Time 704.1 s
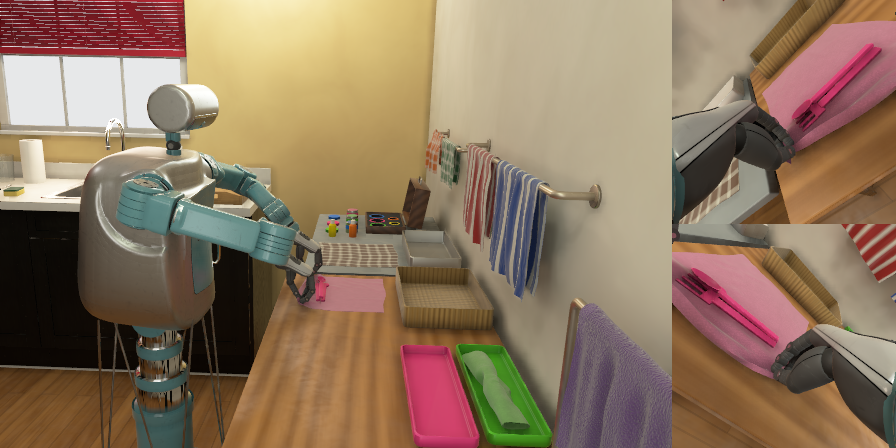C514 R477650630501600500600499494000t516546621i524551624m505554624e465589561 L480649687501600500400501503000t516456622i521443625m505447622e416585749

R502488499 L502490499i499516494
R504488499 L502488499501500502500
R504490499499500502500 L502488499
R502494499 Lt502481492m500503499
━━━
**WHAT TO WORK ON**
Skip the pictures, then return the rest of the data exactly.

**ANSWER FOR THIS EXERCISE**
Time 704.1 s
C514 R477650630501600500600499494000t516546621i524551624m505554624e465589561 L480649687501600500400501503000t516456622i521443625m505447622e416585749

R502488499 L502490499i499516494
R504488499 L502488499501500502500
R504490499499500502500 L502488499
R502494499 Lt502481492m500503499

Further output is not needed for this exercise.